Generating Random Sentences
I very recently came across a Python package called Natural Language Toolkit (NLTK). It’s an impressive and extensive library of classes and functions to process the texts from various natural languages of the world. From what I can gather, it seems to be among the top three most used toolkits for natural language processing and linguistic analysis of various kinds worldwide. Strangely enough, it also turns out that the people developing NLTK are based only couple of doors down the corridor from my lab here at The University of Melbourne! I’ve been living under a rock :P
Anyway, during lunch time today I had a little fiddle with NLTK, and it is ridiculously easy to pick up (well, for me that is, since I know a bit about Python already). I managed to verify the output of my own dinky little program for parsing texts, counting words and building radix trees. They were consistent with the output of NLTK in each case - Yee haa!

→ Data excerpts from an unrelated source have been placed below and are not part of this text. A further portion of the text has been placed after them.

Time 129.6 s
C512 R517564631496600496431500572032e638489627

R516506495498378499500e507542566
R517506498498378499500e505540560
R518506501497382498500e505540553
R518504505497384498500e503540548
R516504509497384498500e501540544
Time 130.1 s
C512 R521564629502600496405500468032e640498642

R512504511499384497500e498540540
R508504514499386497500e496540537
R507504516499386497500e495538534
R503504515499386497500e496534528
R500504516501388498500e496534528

Bonus part is that NLTK makes it easy to do n-gram analysis, which are just sequences of N words and their frequency distributions. Once you have such distributions, you can sample from them and start generating random sentences in the flavour of the underlying text that you used for building the distributions. So, in the space of mere minutes, I managed to analyse Hamlet and Ulysses and start generating random sentences. The results are utterly spooky! Here’s a sample of randomly generated sentences based on Hamlet.
The Tragedy of Hamlet sits smiling to my sick soul , freeze thy young
blood , make you from Wittenberg , Horatio , as sin ‘s true nature is
fine , it argues an act that blurs the grace and blush of modesty ,
calls virtue hypocrite , takes off his crown , kisses it , where he
goes to heaven ; send hither to see your father ‘s signet in my
imagination it is not his own too much of water hast thou done ? first
priest her obsequies have been my Hammlet ‘s Hamlet give the first dost
These are totally random and yet they appear Shakespearean in essence, ignoring the obvious semantic nonsense. Check out a randomly generated sample of sentences based on Ulysses below.

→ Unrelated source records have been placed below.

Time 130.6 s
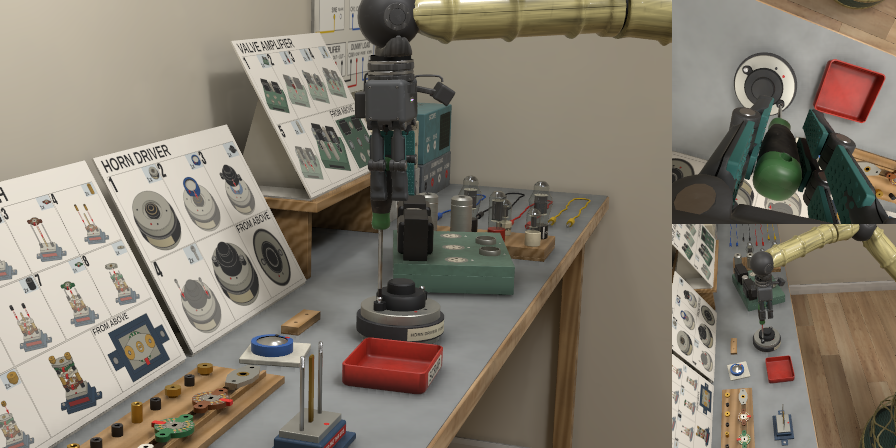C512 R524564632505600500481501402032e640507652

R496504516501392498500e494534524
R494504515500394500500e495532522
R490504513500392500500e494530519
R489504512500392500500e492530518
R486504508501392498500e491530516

Episode 8 - Lestrygonians PINEAPPLE ROCK , LEMON PLATT , BUTTER
SCOTCH. A SUGARSTICKY GIRL shovelling scoopfuls of creams for a man
looks like with figures juggling. Always find out so long as possible
of proof is with tiny hands. Weeny bones. Almost see them with him.
Bloom stops , points a mailed hand against the Rt. Hon. Mr Justice
Fitzgibbon , John Henry Menton ‘s office. He ‘s stinking with money .
BLOOM I saw her at the grand stand while the land of Egypt to hanker
after. Wallow in it. Is she , Simon , with statements
See what I mean! This is thoroughly entertaining to read since I can just keep generating more and more new samples! But I better stop here for now. Looks like a world of possibilities is now open before me in this endeavour :)